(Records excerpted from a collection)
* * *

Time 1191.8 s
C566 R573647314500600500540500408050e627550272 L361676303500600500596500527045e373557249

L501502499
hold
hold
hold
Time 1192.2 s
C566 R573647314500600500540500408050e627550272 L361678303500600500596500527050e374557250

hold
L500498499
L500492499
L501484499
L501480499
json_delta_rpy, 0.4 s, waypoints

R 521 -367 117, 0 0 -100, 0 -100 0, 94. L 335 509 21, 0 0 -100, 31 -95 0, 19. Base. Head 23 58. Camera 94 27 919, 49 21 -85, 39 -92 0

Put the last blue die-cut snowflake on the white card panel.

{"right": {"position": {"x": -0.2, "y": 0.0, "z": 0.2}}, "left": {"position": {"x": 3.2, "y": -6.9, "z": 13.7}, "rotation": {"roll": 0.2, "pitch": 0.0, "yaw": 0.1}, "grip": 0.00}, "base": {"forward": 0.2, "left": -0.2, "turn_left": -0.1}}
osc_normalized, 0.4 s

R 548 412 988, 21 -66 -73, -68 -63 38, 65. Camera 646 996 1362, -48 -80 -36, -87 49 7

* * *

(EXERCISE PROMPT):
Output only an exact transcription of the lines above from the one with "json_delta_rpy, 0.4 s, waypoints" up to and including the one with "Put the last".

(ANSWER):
json_delta_rpy, 0.4 s, waypoints

R 521 -367 117, 0 0 -100, 0 -100 0, 94. L 335 509 21, 0 0 -100, 31 -95 0, 19. Base. Head 23 58. Camera 94 27 919, 49 21 -85, 39 -92 0

Put the last blue die-cut snowflake on the white card panel.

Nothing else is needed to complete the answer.